Well I guess the west could squander it's resources fighting the chimera of the Russian intervention while destroying the liberties that made it great.

Catfish 05-15-19 07:32 AM

Quote:

Originally Posted by ikalugin (Post 2609448)
Well I guess the west could squander it's resources fighting the chimera of the Russian intervention while destroying the liberties that made it great.

While the first is quite real we are already very good in destroying our liberties and freedom, yes. But isn't this the plan?
Making something "great" is being seen and judged very different, depending on personal and political views.

ikalugin 05-15-19 08:22 AM

We don't have a unified plan. Under the faceless and monolythic hood of the Russian state there are groups and actors working without much coordination with each other.
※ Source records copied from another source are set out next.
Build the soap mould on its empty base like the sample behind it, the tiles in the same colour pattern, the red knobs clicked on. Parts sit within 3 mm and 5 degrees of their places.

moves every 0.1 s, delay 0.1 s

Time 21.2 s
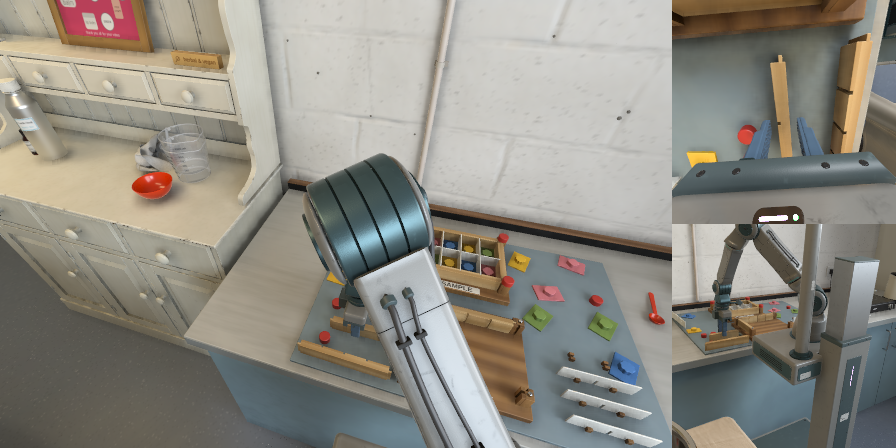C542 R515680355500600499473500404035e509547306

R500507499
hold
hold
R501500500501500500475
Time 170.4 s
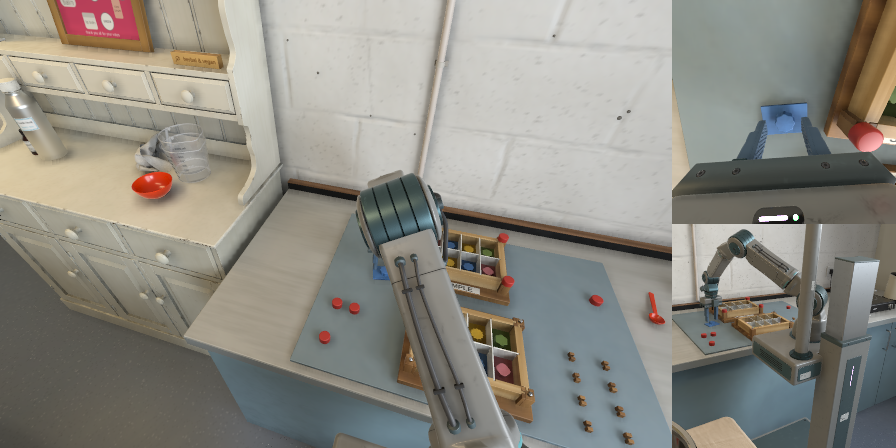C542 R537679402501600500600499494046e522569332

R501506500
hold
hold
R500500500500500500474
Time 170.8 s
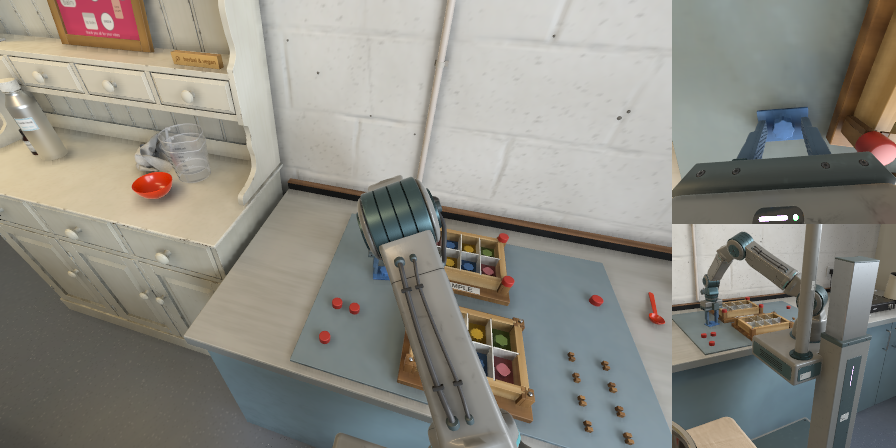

A good example of this would be FSB officers protecting hackers who would leak Medvedev's (when he was the president) private correspondence amongst other things. Incidentally this wasn't the reason why they were eventually sacked. Another would be the emergent strategy used in Syria (I would recommend reading Kofman).

The so called "troll factory" (internet research center) is one of many such organisations. Overall while such actors do operate in the west (and western actors operate and complete with those in Russia and elsewhere) I strongly believe that they do not have the resources to significantly affect much of anything. But yes, there is an element of the so called political warfare and measures below the threshhold of war due to the strong mutual nuclear and conventional deterrence.


The issue is that much like the Reichstag fire this is being used by those with the real institutional power to gain more power and limit the liberties of common citizens.